Judging by reports of Russian troops pouring into the Crimean Peninsula, stories of tense standoffs, sweeping proclamations and alleged deadlines for surrender, the crisis in Crimea is flirting dangerously close to a full scale war. As of Monday evening, there wasn’t a single report of shots fired, but in the history of warfare, past restraint has been a terrible predictor of future action. “War never breaks out wholly unexpectedly, nor can it be spread instantaneously,” famed military theorist Cal von Clausewitz wrote in the early 19th century. “Yet…as soon as preparations for a war begin,” he continued, “the world of reality takes over from the world of abstract thought.”
The reality is grim. It is clear that Russia sees the crisis differently than much of the rest of the world. ”The narrative about this in Russia is about protection of the ethnic Russians and the Russian-speaking population,” says Olga Oliker, senior international policy analyst for the Rand Corporation. “It is about stabilizing a country in chaos. It is about a country where, from the Russian perspective, a legally elected president has been deposed by a mob.”
Under those pretenses, Russian troops set about occupying Crimea and now no one knows what will happen next. “If [Russian President Vladimir Putin] is going to occupy a chunk of Ukraine, Crimea would be easier than eastern Ukraine,” Oliker says. The peninsula is self-contained and strategically vital, and the population is predominantly pro-Russian, making it a natural place to halt military operations and press for political gains. But Putin may press further into Ukraine. “If Russia were to actually push further into the country – into central and west Ukraine – it would face a very, very ugly occupation very quickly,” Oliker says. “Over time, an occupation of east Ukraine would also turn ugly.”

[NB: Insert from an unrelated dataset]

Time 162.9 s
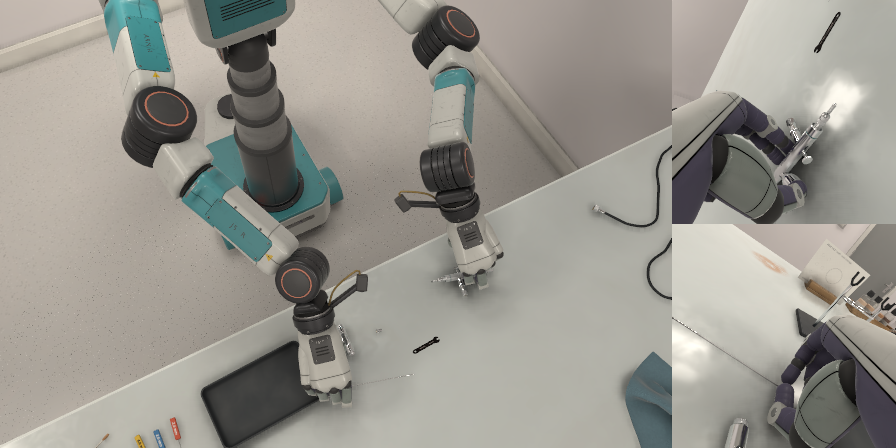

Retired U.S. Admiral James Stavridis, the former supreme allied commander of NATO, now the dean of the Fletcher School at Tufts University, wrote a piece in Foreign Policy arguing that NATO needs to develop plans to react to a full-scale invasion of Ukraine and support the ill-prepared Ukrainian military. “Like a chess player leaning forward, [Putin's] moves are sweeping the board,” Stavridis writes.
Based on the early reports, it’s difficult to detail the composition of Russian forces in Crimea. When troops first appeared, sealing off roads and taking vital airports, they wore uniforms without insignia, but they were well-equipped and quickly swept across the countryside. Ukraine’s envoy at the U.N. claimed on Monday that there were 16,000 Russian troops deployed in Crimea. Over the weekend, Russia conducted military drills near the Ukrainian border with a reported 150,000 troops. According to Russian media, the exercises involved more than 90 aircraft, 120 helicopters, 880 tanks and 80 naval vessels. Mechanized infantry and highly-trained paratroopers conducted maneuvers. “Exercises only show you so much, and they’re almost always reported on afterwards as a tremendous success,” Oliker says. Even taken skeptically, the reports indicate that Russia has enough troops and firepower to easily invade eastern Ukraine.
If Russia continues the invasion, troops will most likely surround Ukrainian garrisons and demand the Ukrainians disarm. Then, there are two likely scenarios. The first is that one side or the other starts shooting, precipitating a full scale war. By most accounts, when Russia invaded Georgia in 2008, the Georgian military made the first move, but the Russians were primed for a provocation.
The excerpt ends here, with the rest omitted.